A quel punto l'interlocutore di Artale, parlando dell'omicidio di don Pino Puglisi, avvenuto il 15 settembre del 1993 proprio davanti all'abitazione del prete antimafia, inveisce contro il Presidente del Centro e gli grida: "Hanno fatto bene ad ammazzarlo", continuando ad indicare la casa del beato. E sempre con toni accesi gli chiedo perché queste cose non le ha dette quando la piazza pullulava di forze dell'ordine. Incalzante continuo e gli chiedo se è capace di dire queste cose davanti agli ''sbirri'', e se, nel caso in cui io li avessi chiamati, lui davanti a loro, in quell'istante, avrebbe ripetuto le stesse parole che aveva appena rivolto a me - racconta ancora Artale - Capita che lui mi risponda che avevano fatto bene ad ammazzare u parrinu e che lui non si spaventa di nessuno e che di tutto questo movimento a lui non gliene fotteva niente. Capita che io lo inviti a tornarsene a casa, spiegandogli che se avesse continuato con quell'atteggiamento e quel comportamento, gli sbirri, come li chiamava lui, se lo sarebbero di certo prelevato. Capita che io mi diriga verso il portone del civico 5 di piazzetta Beato Pino Puglisi per andare a casa Museo, dove mi attendevano i volontari, i quali, dal balcone della cucina, avevano assistito a questa accesa discussione".

"Dopo l'incontro e dopo avere tranquillizzato il gruppo dei giovani rassicurandoli sul fatto che non avrebbero corso alcun pericolo, sono tornato a casa, dove ho riflettuto sull'accaduto - scrive ancora Artale - Mi sono chiesto: ''Ma dove erano le centinaia di persone che hanno esposto lenzuoli bianchi ai balconi in occasione della venuta del Papa? Come mai nessuno è sceso dalla propria abitazione per cercare di condurre alla ragione l'energumeno? Come mai quando ho alzato lo sguardo verso le finestre e i balconi prospicienti la piazzetta, non c'era nessuno?. Questo non deve capitare Quei lenzuoli bianchi devono diventare lo specchio della coscienza. Non è possibile ancora oggi, dopo 25 anni dal martirio del Beato Giuseppe Puglisi, trincerarsi dietro la paura di metterci la faccia, di dimostrare all'energumeno che non la pensano come lui e che la mafia non fa bene quando 'ammazza' una qualsiasi persona.

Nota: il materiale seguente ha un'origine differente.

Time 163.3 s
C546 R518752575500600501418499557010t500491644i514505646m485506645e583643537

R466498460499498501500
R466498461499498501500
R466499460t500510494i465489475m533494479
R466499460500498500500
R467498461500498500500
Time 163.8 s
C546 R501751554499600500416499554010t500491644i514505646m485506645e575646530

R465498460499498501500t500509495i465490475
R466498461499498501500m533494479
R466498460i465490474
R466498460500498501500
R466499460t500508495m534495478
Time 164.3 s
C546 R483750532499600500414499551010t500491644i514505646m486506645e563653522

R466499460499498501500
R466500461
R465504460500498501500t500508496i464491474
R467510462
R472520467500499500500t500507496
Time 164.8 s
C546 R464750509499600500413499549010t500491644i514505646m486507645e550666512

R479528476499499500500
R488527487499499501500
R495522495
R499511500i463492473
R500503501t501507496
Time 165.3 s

Non è possibile che nessuno degli abitanti di quella piazza non ripudi con fermezza il comportamento dell'energumeno. Non è possibile che quella piazza vuota, dove il centro di accoglienza Padre Nostro ha installato una statua del Beato Giuseppe Puglisi, ed indicato con un medaglione in bronzo il luogo dove egli è caduto Martire, anche per la loro ignavia, non sia oggi per tutti loro un vanto, un motivo di orgoglio". E conclude: "Questo non può e non deve capitare mai più. Piazzetta Beato Padre Pino Puglisi è il simbolo del riscatto, non solo per la comunità di Brancaccio ma per tutta la città di Palermo. Quella piazzetta deve interrogarci tutti i santi giorni della nostra vita".

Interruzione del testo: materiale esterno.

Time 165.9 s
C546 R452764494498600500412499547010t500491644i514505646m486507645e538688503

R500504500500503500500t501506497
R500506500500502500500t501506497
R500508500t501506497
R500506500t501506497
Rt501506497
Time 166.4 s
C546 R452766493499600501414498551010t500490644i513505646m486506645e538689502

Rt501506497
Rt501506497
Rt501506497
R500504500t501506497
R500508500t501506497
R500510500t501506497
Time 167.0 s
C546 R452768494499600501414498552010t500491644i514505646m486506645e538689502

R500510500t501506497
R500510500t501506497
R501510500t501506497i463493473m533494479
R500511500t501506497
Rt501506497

Il presidente Nino Tranchina, delle Acli di Palermo: "Esprimiamo piena solidarieta a Maurizio Artale per la minaccia subita sabato scorso. Questa aggressione insieme alla terrificante indifferenza dei residenti, ci indicano che ancora oggi c’è molto lavoro da fare affinché siano affermati quei principi di legalità che nella vita quotidiana sono le semplici regole per far crescere una società e le relazioni tra i cittadini".